Oracle has committed to deliver the delayed Java Enterprise Edition 8 “within a year.”
Bill Shannon, architect at Oracle, sketched out the goal in an email to Java community members sent on August 22 and seen by The Reg.
The current date for Java EE 8 is “first half of 2017” - pushed back this year from JavaOne 2016, which takes place next week.
One community source speaking to The Reg said he believed Shannon’s comment to be an educated guess for a release at the end of 2017.
Oracle PR did not return request for comment.
Contacted by The Reg, Shannon promised Oracle would announce its plans at next week’s JavaOne conference.
Oracle’s new date will be determined by the results of a survey taken of the Java community on what they’d like to see in Java EE 8.
The firm expects to have the survey ready at the conference in San Francisco, California, where it will also take feedback from attendees.
The idea is to establish a list of features most wanted and that can be delivered.
Following that, Oracle wants to “move quickly” onto planning for Java EE 9 and “larger” improvements in the EE programming model.
Shannon wrote in his August email:
After considering the results of our survey and other feedback, we'll adjust the plans for Java EE 8, with a goal of delivering Java EE 8 within a year. Much of the initially planned work is nearly complete or well on its way, but new work will need to be done more quickly than usual.

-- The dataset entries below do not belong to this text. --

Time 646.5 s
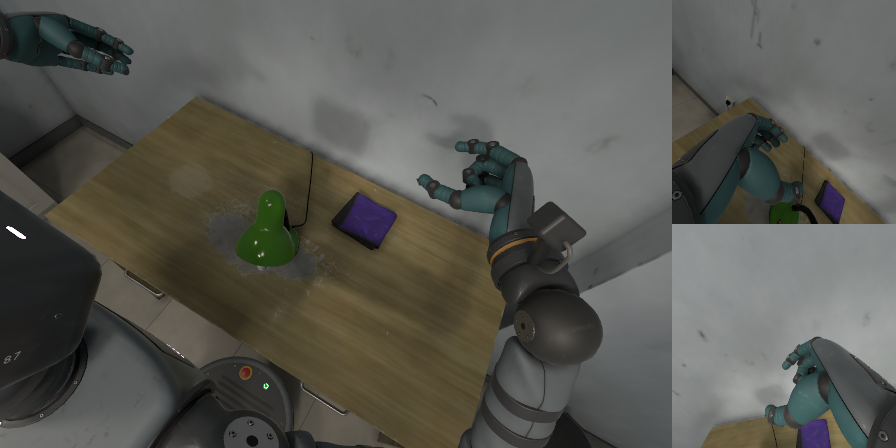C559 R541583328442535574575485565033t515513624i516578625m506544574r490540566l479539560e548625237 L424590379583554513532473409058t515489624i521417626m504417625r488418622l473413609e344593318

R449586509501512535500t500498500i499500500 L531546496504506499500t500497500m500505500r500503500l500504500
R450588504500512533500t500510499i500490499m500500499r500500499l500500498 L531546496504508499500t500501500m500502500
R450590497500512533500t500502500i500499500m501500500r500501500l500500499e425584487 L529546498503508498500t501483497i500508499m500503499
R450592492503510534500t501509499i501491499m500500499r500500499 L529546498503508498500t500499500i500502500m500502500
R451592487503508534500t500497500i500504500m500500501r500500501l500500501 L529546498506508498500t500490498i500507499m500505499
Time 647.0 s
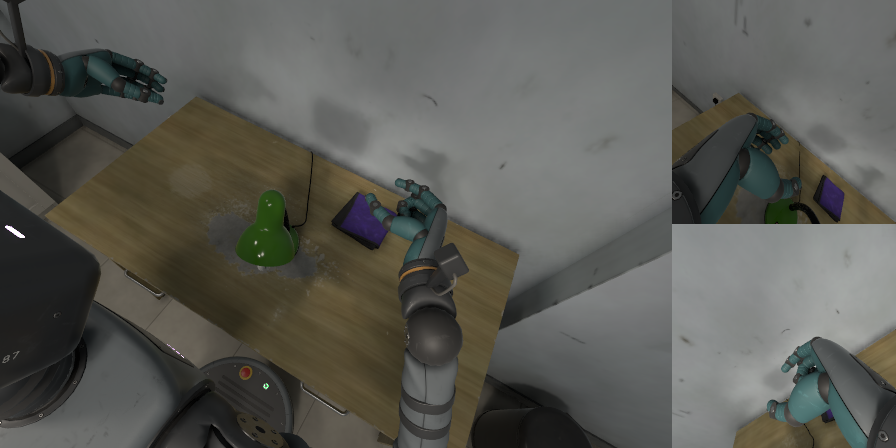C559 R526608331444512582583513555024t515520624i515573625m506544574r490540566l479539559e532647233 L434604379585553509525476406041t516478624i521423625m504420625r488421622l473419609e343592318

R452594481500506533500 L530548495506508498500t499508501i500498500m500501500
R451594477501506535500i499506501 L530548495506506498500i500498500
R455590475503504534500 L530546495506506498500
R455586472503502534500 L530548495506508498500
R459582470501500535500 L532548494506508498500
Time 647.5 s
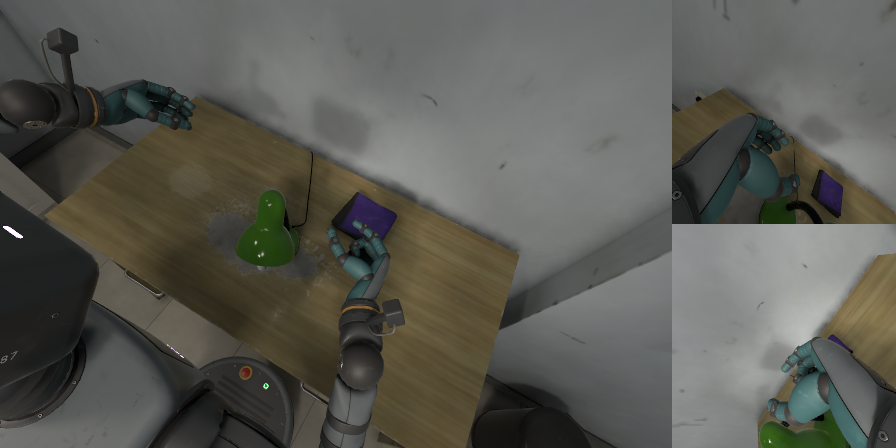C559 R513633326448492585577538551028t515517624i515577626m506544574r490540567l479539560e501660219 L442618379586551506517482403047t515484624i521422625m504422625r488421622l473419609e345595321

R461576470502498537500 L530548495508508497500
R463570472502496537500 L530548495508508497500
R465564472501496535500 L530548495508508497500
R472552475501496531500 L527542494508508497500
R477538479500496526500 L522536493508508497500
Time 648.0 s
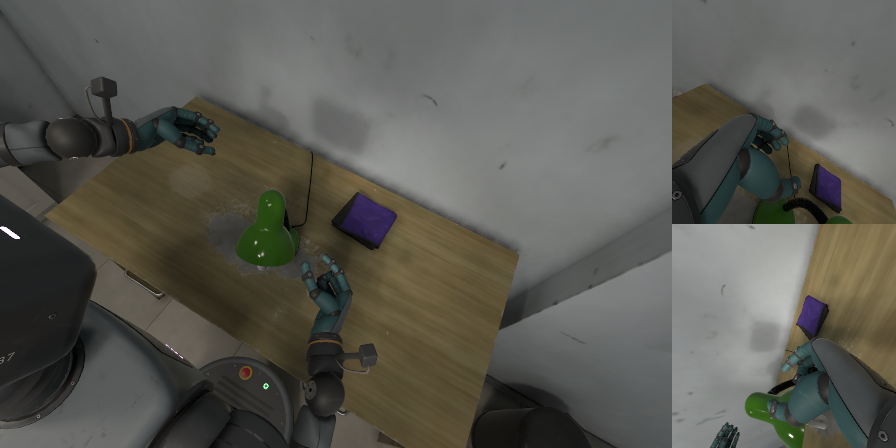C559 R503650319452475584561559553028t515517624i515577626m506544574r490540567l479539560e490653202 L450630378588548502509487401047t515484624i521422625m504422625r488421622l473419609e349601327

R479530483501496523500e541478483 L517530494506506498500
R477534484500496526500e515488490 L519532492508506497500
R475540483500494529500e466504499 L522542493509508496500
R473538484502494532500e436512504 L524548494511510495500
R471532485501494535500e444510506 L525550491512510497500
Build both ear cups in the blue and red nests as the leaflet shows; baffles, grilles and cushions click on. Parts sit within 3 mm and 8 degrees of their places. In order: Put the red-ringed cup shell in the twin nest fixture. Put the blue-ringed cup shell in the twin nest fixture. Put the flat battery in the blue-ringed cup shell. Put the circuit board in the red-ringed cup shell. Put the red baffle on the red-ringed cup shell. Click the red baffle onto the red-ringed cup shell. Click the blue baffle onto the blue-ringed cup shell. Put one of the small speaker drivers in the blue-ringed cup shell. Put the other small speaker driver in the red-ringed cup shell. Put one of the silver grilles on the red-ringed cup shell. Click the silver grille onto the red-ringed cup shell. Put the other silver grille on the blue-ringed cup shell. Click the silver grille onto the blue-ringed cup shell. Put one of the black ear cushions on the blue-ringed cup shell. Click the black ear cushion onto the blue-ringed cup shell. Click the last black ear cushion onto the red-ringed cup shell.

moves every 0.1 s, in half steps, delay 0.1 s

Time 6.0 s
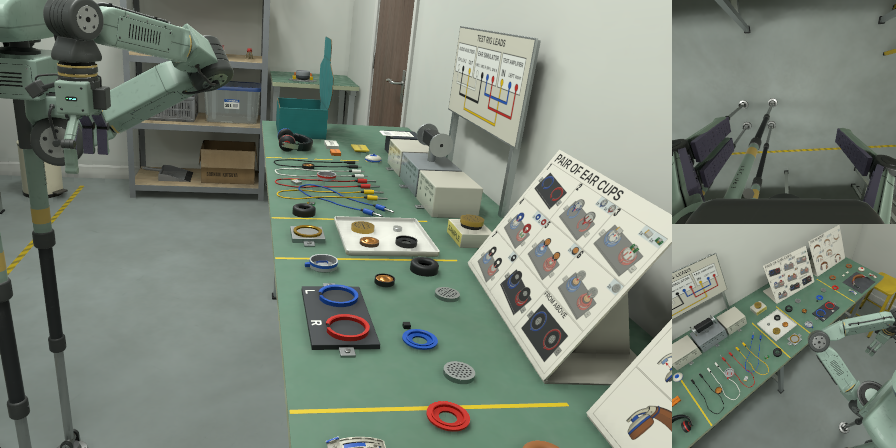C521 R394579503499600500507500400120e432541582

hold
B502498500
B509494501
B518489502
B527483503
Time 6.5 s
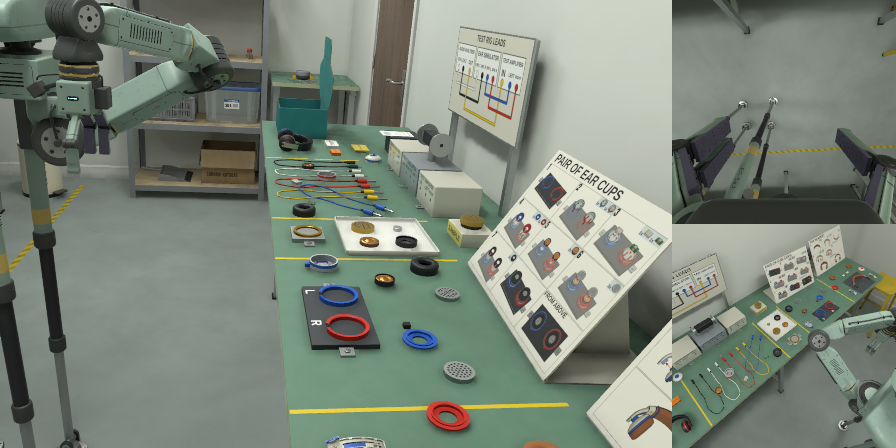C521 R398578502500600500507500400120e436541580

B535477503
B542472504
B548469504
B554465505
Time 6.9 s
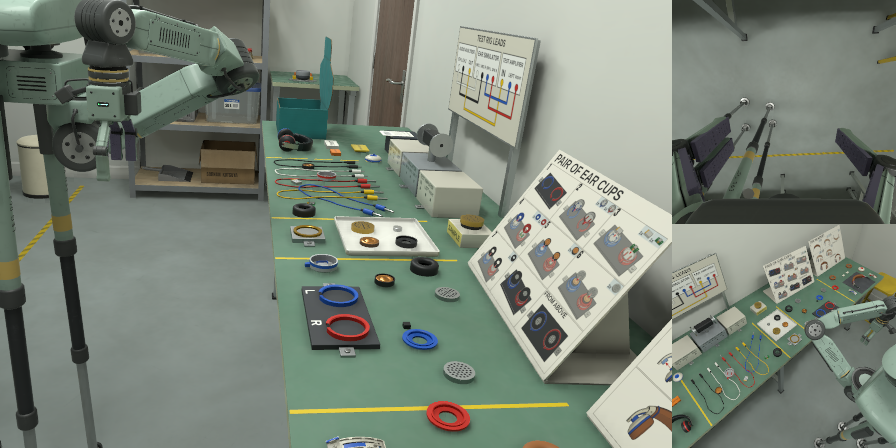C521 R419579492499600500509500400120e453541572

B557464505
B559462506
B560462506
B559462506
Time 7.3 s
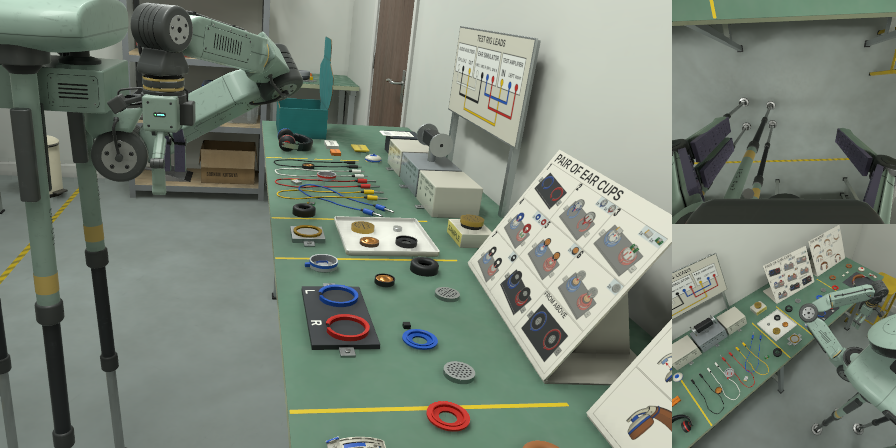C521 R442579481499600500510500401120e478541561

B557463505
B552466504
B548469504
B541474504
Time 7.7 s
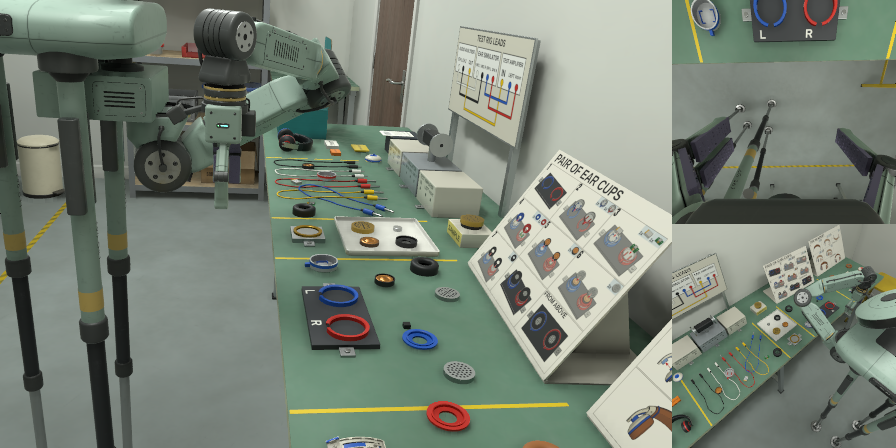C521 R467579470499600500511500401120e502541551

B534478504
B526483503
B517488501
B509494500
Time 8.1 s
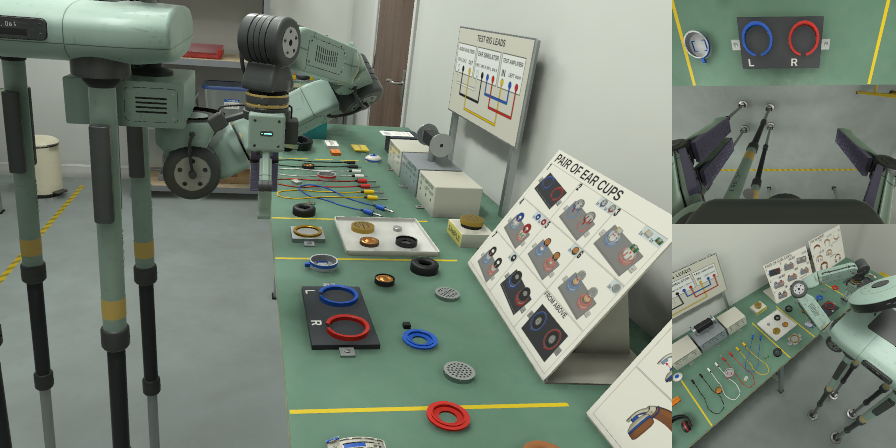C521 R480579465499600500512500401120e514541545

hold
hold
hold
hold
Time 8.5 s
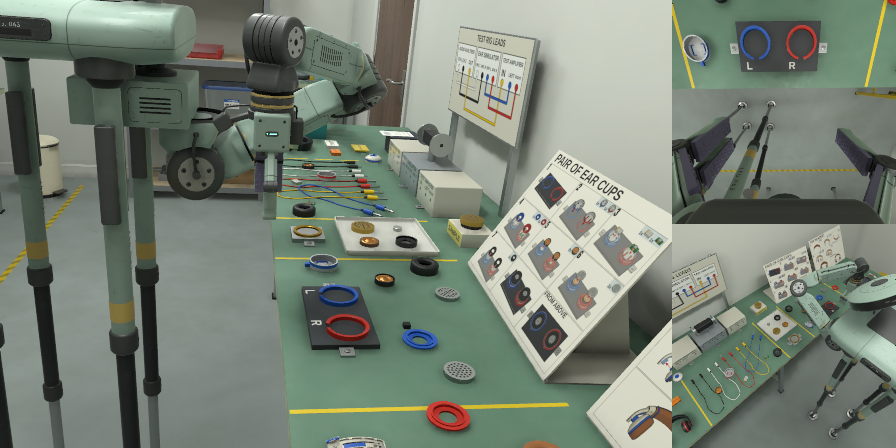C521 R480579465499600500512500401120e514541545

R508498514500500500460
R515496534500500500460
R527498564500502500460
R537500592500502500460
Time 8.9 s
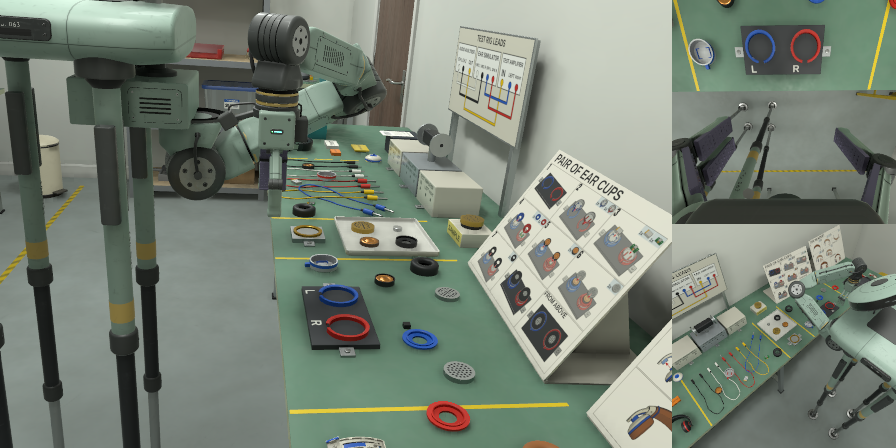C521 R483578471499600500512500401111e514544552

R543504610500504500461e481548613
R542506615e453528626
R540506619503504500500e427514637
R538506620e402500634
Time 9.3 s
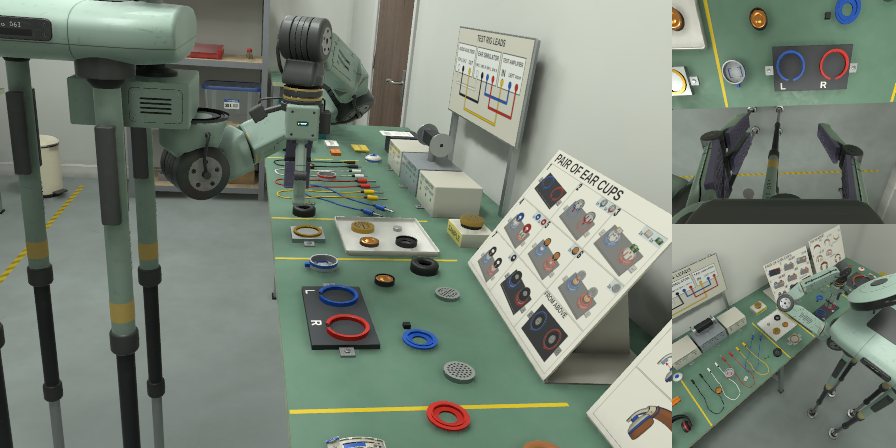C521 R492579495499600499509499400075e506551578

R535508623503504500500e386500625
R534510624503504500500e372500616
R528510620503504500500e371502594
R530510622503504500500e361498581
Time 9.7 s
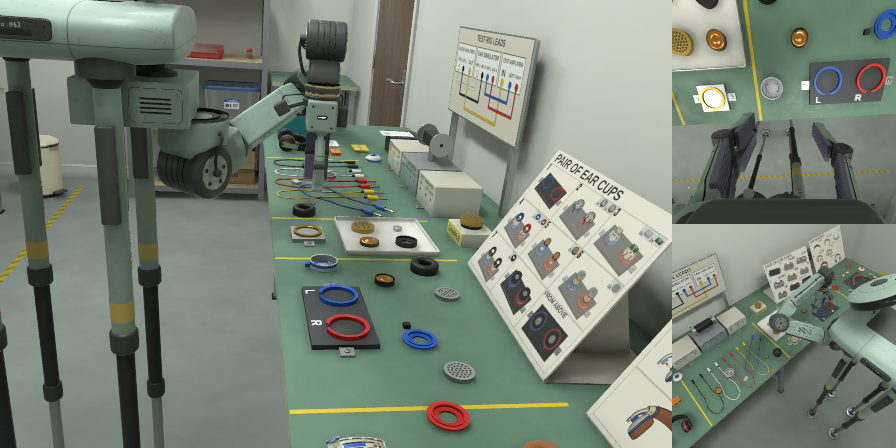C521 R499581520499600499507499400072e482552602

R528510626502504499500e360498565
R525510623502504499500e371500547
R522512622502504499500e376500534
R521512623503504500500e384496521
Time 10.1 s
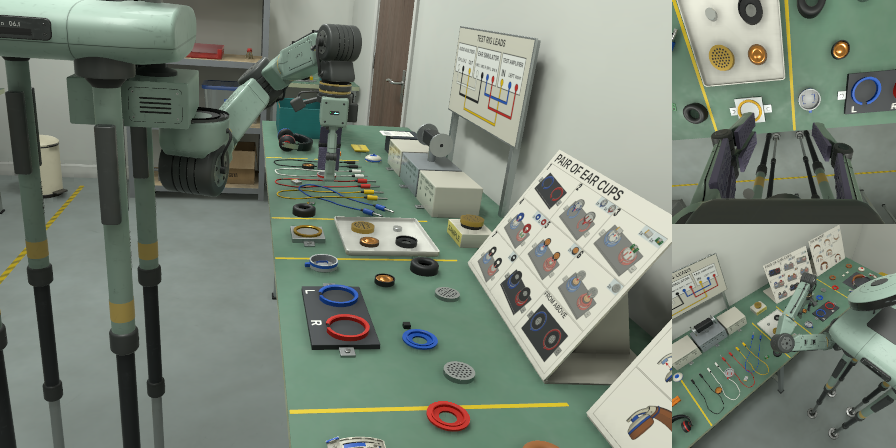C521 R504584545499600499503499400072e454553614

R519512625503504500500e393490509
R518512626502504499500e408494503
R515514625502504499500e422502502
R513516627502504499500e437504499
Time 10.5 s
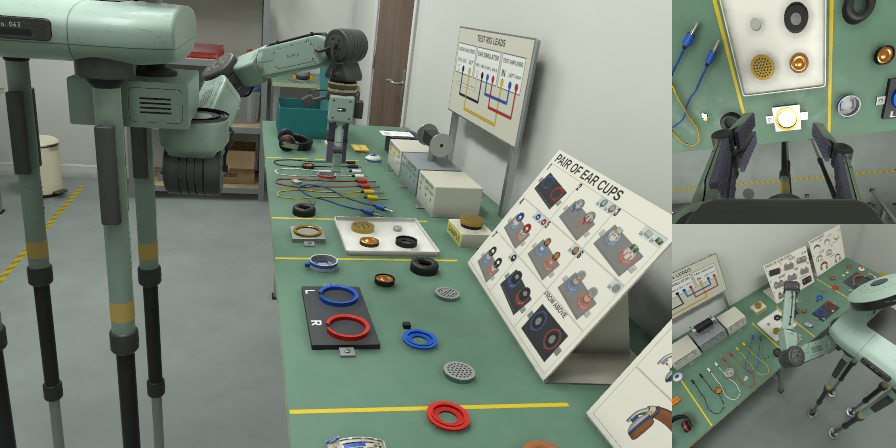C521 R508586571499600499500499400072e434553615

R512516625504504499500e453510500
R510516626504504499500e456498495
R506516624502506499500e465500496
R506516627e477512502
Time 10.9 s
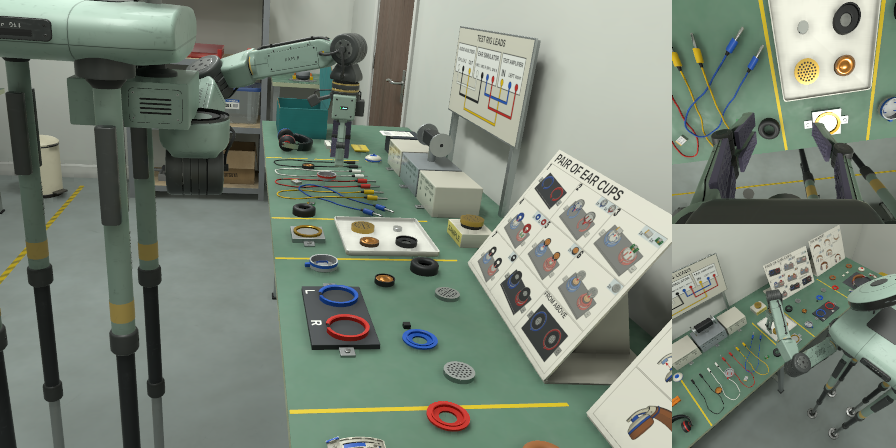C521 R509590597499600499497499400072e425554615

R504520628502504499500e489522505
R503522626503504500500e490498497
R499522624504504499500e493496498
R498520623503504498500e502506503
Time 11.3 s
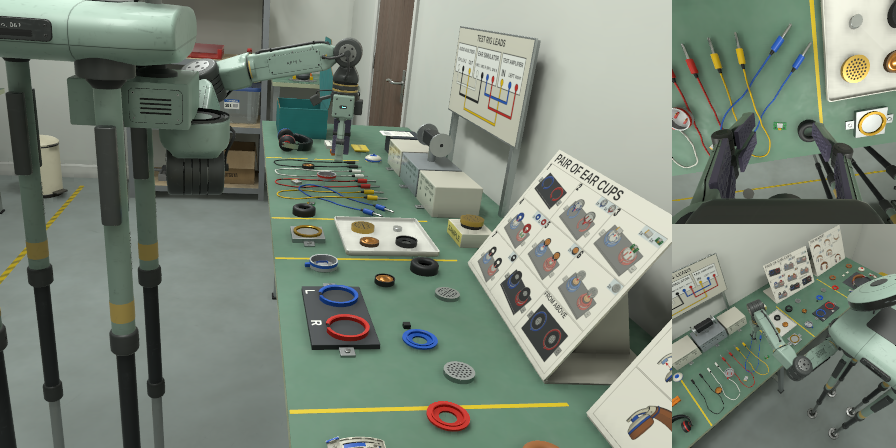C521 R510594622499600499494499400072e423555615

Obviously all desired work will not be able to be done in Java EE 8 and some planned work may no longer be important.
This short schedule for Java EE 8 will allow us to move quickly into planning for Java EE 9.
Shannon’s email ads a little more detail to comments made by Oracle vice president for Java EE and WebLogic Anil Gaur at an August 9 Java Community Process meeting.
Gaur said Oracle planned a new release date for Java EE 8 - but he didn’t have details on when that would be.
Oracle has taken flack this year over its commitment to Java EE 8, having gone quiet on email and community communications and with its number of code commits falling and evangelists and leaders leaving the firm.
Oracle’s engineers had told community members that they were “working on other projects internally” with no further explanation given.
That has been taken to mean that engineers had been re-assigned to work on building Oracle’s cloud, the company’s current top corporate priority.
Oracle was forced to issue a statement following the criticism confirming its commitment to Java, saying at the time that it in fact had “a very well defined proposal” for Java EE 8.
Community members now reckon Oracle has re-opened the lines of communication on Java EE 8, with more email comms starting to flow.